Figure 2(b) illustrates the inverse susceptibility (χ⁻¹) as a function of temperature. The data above the phase-transition temperature was fitted by the Curie–Weiss law via the formula ${{\chi}^{-1}}=T/C-{{T}_{\theta}}/C$, where T_θ and C are the Weiss temperature and Curie constant, respectively. A deviation between the χ⁻¹  −  T curves and fitted lines (dashed line in figure 2(b)) are observed. This deviation is fairly similar to that of HgCr₂Se₄ [34, 35], in which the spin correlations play an important role.

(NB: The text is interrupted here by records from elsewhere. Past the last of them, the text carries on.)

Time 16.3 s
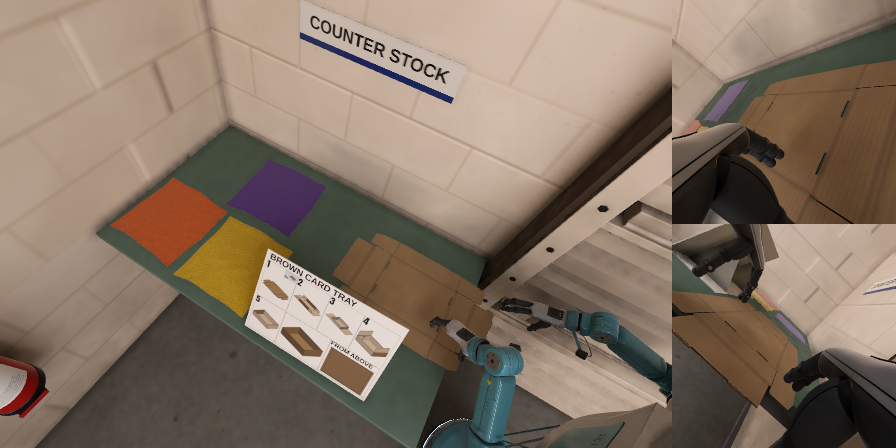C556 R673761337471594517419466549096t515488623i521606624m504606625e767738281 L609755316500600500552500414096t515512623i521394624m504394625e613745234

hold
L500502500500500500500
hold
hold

Figure 3(a) shows the isothermal magnetization as a function of the applied fields at T  =  2 K for different amounts of Nb doping. All samples exhibit very narrow hysteresis loops with a coercivity field of about 50 Oe. The magnetization reaches saturation at a field lower than H ~ 1 kOe. The value of the saturated magnetization (M_sat) decreases monotonously from 0.87 to 0.45 µ_B as x is increased from 0 to 0.5. It is noteworthy that M_sat of the ZrCo₂Sn sample is only 0.87 µ_B, much lower than 1.56 µ_B, reported for a polycrystalline sample [36]. This suggests that the magnetic properties of (Zr,Nb)Co₂Sn are very sensitive to the microscopic details of the samples, which deserve further investigation.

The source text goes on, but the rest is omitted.